Des collaborations existent également avec l'ANPE française et des sessions d'information sont régulièrement organisées. Un guide du travail transfrontalier a par ailleurs été réalisé par les deux SPE. Toutefois, travailler en France, pour un demandeur d'emploi wallon, peut engendrer un risque de piège à l'emploi qui ne sera supprimé que lorsque la convention bilatérale France-Belgique en matière de fiscalité sera effectivement d'application.

Pour conclure, nous travaillons tous à trouver des réponses aux besoins des travailleurs et des entreprises de nos régions. Nous avons intensifié nos coopérations pour tracer des routes facilitant les flux interrégionaux et construire, avec l'ensemble de nos partenaires, un marché du travail plus ouvert, plus dynamique et surtout plus efficace. Toutefois, même si je peux partager certaines de vos réflexions quant aux facteurs sociologiques et culturels qui freinent la mobilité des travailleurs. Même si le rôle des conseillers en mobilité interrégionale du FOREM est justement de travailler sur ce facteur, vous conviendrez que tout changement de mentalité ou de perception relève de la psychologie individuelle ou collective et qu'en ce domaine, il ne suffit pas de poser des actes techniques.
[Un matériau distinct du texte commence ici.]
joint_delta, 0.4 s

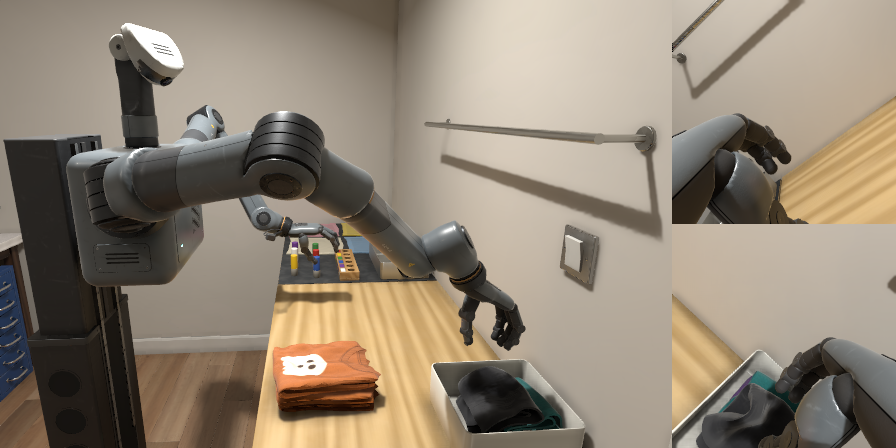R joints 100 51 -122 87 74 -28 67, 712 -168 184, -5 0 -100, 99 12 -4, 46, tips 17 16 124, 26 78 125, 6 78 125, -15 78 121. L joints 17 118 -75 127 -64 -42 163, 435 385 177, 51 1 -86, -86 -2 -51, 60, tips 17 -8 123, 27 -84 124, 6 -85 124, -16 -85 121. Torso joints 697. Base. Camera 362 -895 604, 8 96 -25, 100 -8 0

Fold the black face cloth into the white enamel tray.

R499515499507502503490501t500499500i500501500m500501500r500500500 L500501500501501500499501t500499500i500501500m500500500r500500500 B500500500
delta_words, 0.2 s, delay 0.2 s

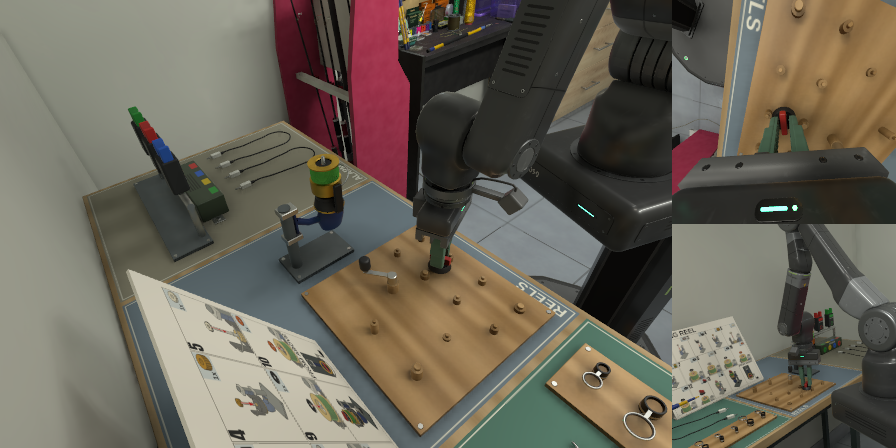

M. Carlo Di Antonio (cdH).

Il est vrai que les demandeurs d'emploi qui traversent la frontière française sont souvent confrontés au problème du piège à l'emploi, étant donné la fiscalité différente entre les deux pays. Le deuxième problème se situe, quant à lui, au niveau culturel, ce qui nécessite donc un coaching particulier. Il est important d'enclencher le mouvement.